The attack that should keep you up at night is one where your CFO gets an email from you — really from you, or at least from someone using your name and your domain — asking them to wire $73,000 to a new vendor account. The email is well-written. The phrasing matches how you actually write. The timing is convincing. There's a plausible reason for the urgency. And by the time anyone realizes what happened, the money is gone and the bank can't recover it.
This is Business Email Compromise. The FBI's IC3 reports BEC has caused over $50 billion in confirmed losses globally since 2013, with U.S. losses alone topping $2.9 billion in 2023. The median loss per incident sits around $50,000 — meaningful for an enterprise, often existential for a 25-person business.
If you're running a small business, BEC is the single highest-probability, highest-impact attack you'll face in the next 24 months. This guide is what to actually do about it.
How the Attack Actually Works
BEC is not a hacking attack in the way most people imagine. There's typically no malware, no exploit, no zero-day. It's a social engineering attack that exploits three things almost every small business has: an unprotected email domain, employees who trust internal email, and finance processes that allow same-day wire transfers without strong verification.
The most common variants:
CEO Impersonation.

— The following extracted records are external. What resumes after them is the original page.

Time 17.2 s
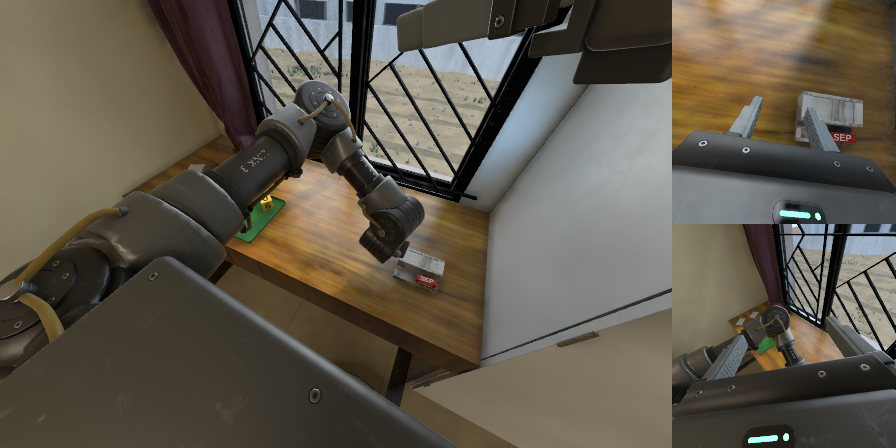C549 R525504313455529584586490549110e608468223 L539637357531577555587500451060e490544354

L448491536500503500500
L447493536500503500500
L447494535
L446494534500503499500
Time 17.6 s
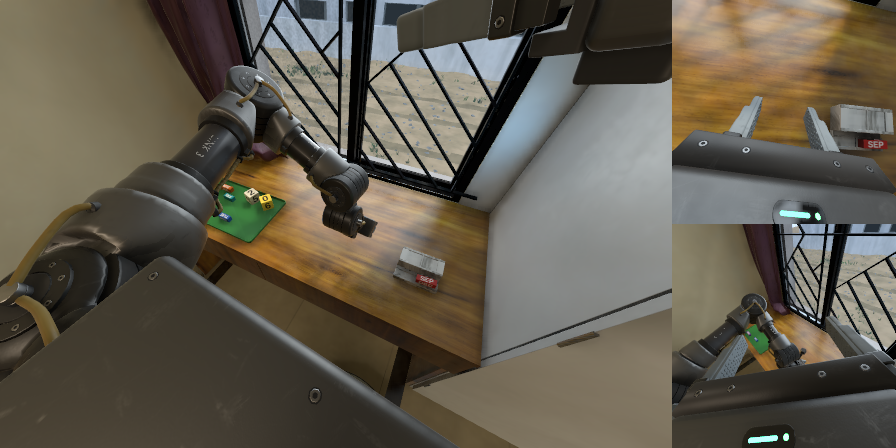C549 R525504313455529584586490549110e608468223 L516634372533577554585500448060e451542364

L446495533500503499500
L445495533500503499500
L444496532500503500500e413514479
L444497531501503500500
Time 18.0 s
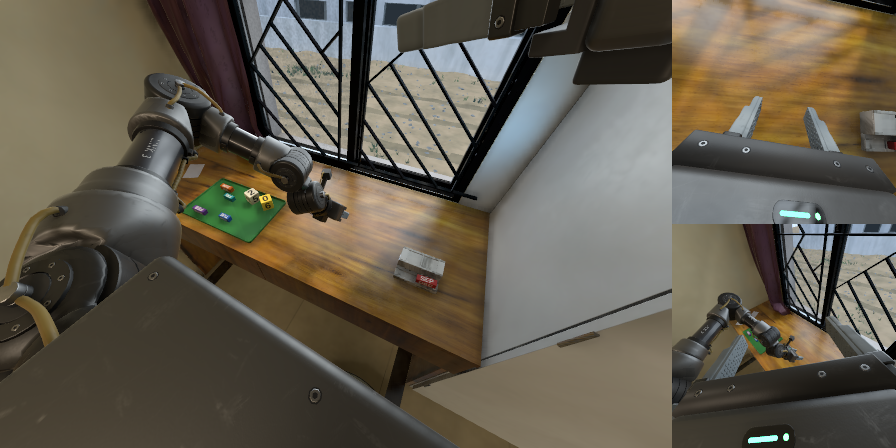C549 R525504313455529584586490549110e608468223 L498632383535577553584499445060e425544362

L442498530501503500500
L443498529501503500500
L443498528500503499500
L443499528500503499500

An attacker registers a lookalike domain — breachhorlzon.com instead of breachhorizon.com (note the swapped letter), or uses a free email service with a display name matching your CEO. They email your CFO or accounts payable lead with a request to wire money urgently, "I'm in a meeting, just handle this please." Variants include "we just signed a new vendor contract, here's the wiring info," or "I need you to buy gift cards for a client appreciation event, $5,000 should cover it."
Vendor Impersonation. An attacker compromises a real vendor's email (or impersonates them) and sends your accounts payable team an updated invoice with new wiring instructions. The invoice often matches a real outstanding payable down to the dollar. Your team pays the "vendor" — and the vendor never receives the money. This pattern is harder to detect because the dollar amount and the timing both feel legitimate.
Account Takeover. This is the worst case. An attacker compromises an actual employee's mailbox (typically through credential reuse from a third-party breach, or phishing). They sit in the mailbox for days or weeks, learning your business's pace, your wiring patterns, who has authority to approve what. Then they send a wire request that looks exactly like a real one — because it is a real one, just with the destination changed. They also create inbox rules to hide responses, so the legitimate owner never sees the conversation.
Payroll Diversion. An attacker sends HR or payroll an email from "an employee" asking to update their direct deposit information. By the time the employee notices their paycheck didn't land, the next payroll cycle has already been redirected.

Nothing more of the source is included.